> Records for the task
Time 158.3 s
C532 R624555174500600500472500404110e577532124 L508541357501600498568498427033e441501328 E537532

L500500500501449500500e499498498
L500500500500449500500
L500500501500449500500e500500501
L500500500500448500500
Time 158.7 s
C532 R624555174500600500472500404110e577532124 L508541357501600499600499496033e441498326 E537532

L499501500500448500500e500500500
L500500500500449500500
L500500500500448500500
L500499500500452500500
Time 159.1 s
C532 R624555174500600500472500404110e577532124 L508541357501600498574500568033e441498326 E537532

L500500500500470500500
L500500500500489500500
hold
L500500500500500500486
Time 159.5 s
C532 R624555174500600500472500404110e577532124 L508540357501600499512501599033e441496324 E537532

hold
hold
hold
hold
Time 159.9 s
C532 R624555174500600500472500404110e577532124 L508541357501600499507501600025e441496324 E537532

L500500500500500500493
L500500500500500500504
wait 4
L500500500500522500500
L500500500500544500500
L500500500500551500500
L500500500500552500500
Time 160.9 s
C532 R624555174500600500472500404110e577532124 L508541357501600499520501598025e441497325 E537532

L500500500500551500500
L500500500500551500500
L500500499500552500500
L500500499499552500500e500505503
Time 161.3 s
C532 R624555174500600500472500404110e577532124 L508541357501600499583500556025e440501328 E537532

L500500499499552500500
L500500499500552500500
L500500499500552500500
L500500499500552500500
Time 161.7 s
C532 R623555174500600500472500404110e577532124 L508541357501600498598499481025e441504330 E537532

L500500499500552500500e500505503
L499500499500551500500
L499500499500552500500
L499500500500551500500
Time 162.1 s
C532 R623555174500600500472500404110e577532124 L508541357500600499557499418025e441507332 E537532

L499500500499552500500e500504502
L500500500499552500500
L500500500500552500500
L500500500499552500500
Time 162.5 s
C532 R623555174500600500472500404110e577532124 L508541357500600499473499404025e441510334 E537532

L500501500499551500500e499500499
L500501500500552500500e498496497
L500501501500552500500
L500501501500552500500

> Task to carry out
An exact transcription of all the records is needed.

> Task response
Time 158.3 s
C532 R624555174500600500472500404110e577532124 L508541357501600498568498427033e441501328 E537532

L500500500501449500500e499498498
L500500500500449500500
L500500501500449500500e500500501
L500500500500448500500
Time 158.7 s
C532 R624555174500600500472500404110e577532124 L508541357501600499600499496033e441498326 E537532

L499501500500448500500e500500500
L500500500500449500500
L500500500500448500500
L500499500500452500500
Time 159.1 s
C532 R624555174500600500472500404110e577532124 L508541357501600498574500568033e441498326 E537532

L500500500500470500500
L500500500500489500500
hold
L500500500500500500486
Time 159.5 s
C532 R624555174500600500472500404110e577532124 L508540357501600499512501599033e441496324 E537532

hold
hold
hold
hold
Time 159.9 s
C532 R624555174500600500472500404110e577532124 L508541357501600499507501600025e441496324 E537532

L500500500500500500493
L500500500500500500504
wait 4
L500500500500522500500
L500500500500544500500
L500500500500551500500
L500500500500552500500
Time 160.9 s
C532 R624555174500600500472500404110e577532124 L508541357501600499520501598025e441497325 E537532

L500500500500551500500
L500500500500551500500
L500500499500552500500
L500500499499552500500e500505503
Time 161.3 s
C532 R624555174500600500472500404110e577532124 L508541357501600499583500556025e440501328 E537532

L500500499499552500500
L500500499500552500500
L500500499500552500500
L500500499500552500500
Time 161.7 s
C532 R623555174500600500472500404110e577532124 L508541357501600498598499481025e441504330 E537532

L500500499500552500500e500505503
L499500499500551500500
L499500499500552500500
L499500500500551500500
Time 162.1 s
C532 R623555174500600500472500404110e577532124 L508541357500600499557499418025e441507332 E537532

L499500500499552500500e500504502
L500500500499552500500
L500500500500552500500
L500500500499552500500
Time 162.5 s
C532 R623555174500600500472500404110e577532124 L508541357500600499473499404025e441510334 E537532

L500501500499551500500e499500499
L500501500500552500500e498496497
L500501501500552500500
L500501501500552500500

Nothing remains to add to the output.